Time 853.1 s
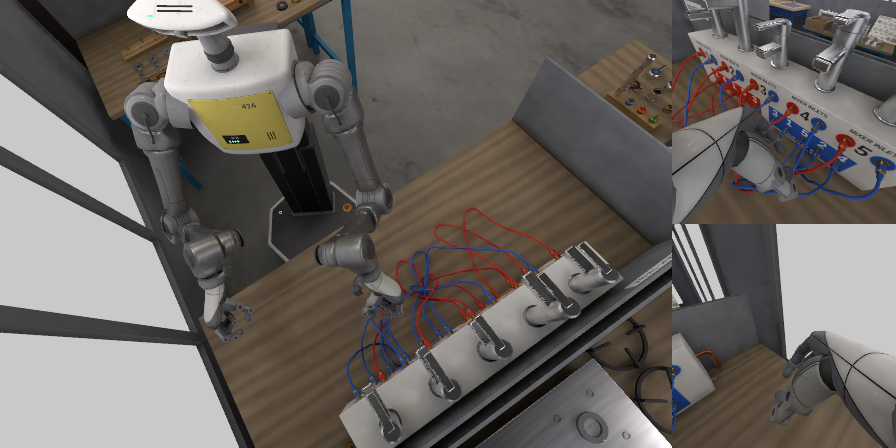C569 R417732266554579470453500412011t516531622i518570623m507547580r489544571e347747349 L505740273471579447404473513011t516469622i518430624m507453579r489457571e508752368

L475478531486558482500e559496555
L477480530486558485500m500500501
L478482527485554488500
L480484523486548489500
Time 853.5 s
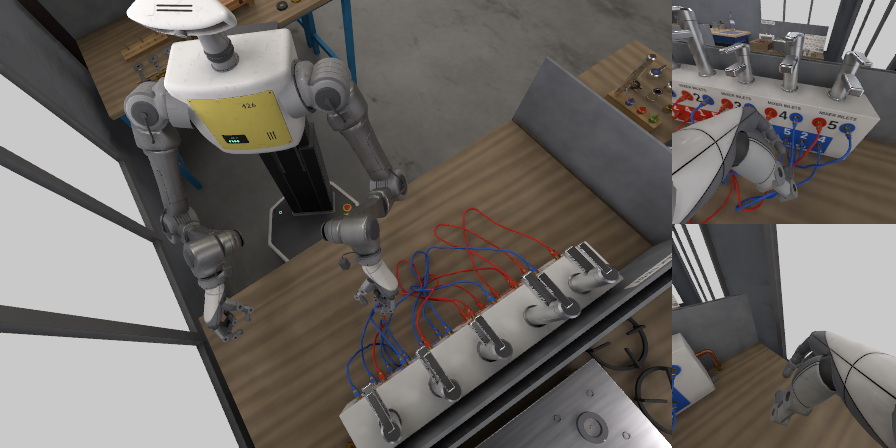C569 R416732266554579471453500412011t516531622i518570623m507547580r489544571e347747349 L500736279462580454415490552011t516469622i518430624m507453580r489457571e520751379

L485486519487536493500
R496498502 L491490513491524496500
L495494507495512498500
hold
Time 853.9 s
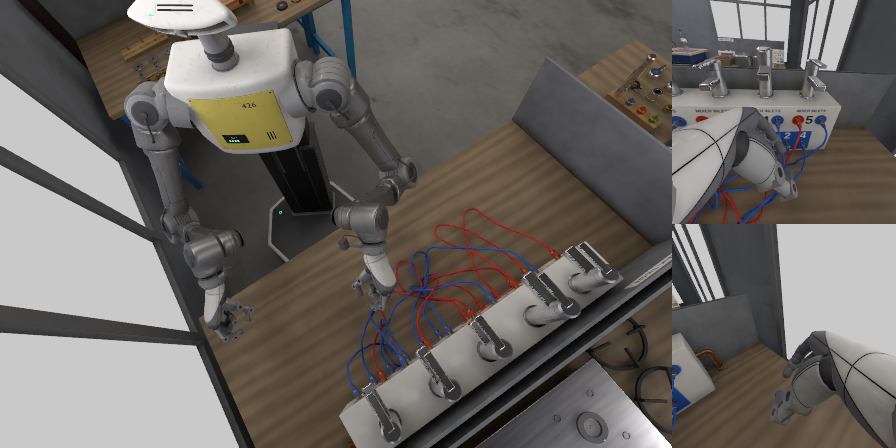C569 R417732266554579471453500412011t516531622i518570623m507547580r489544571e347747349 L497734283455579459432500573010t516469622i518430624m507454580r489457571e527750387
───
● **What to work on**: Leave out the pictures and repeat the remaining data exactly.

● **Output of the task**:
Time 853.1 s
C569 R417732266554579470453500412011t516531622i518570623m507547580r489544571e347747349 L505740273471579447404473513011t516469622i518430624m507453579r489457571e508752368

L475478531486558482500e559496555
L477480530486558485500m500500501
L478482527485554488500
L480484523486548489500
Time 853.5 s
C569 R416732266554579471453500412011t516531622i518570623m507547580r489544571e347747349 L500736279462580454415490552011t516469622i518430624m507453580r489457571e520751379

L485486519487536493500
R496498502 L491490513491524496500
L495494507495512498500
hold
Time 853.9 s
C569 R417732266554579471453500412011t516531622i518570623m507547580r489544571e347747349 L497734283455579459432500573010t516469622i518430624m507454580r489457571e527750387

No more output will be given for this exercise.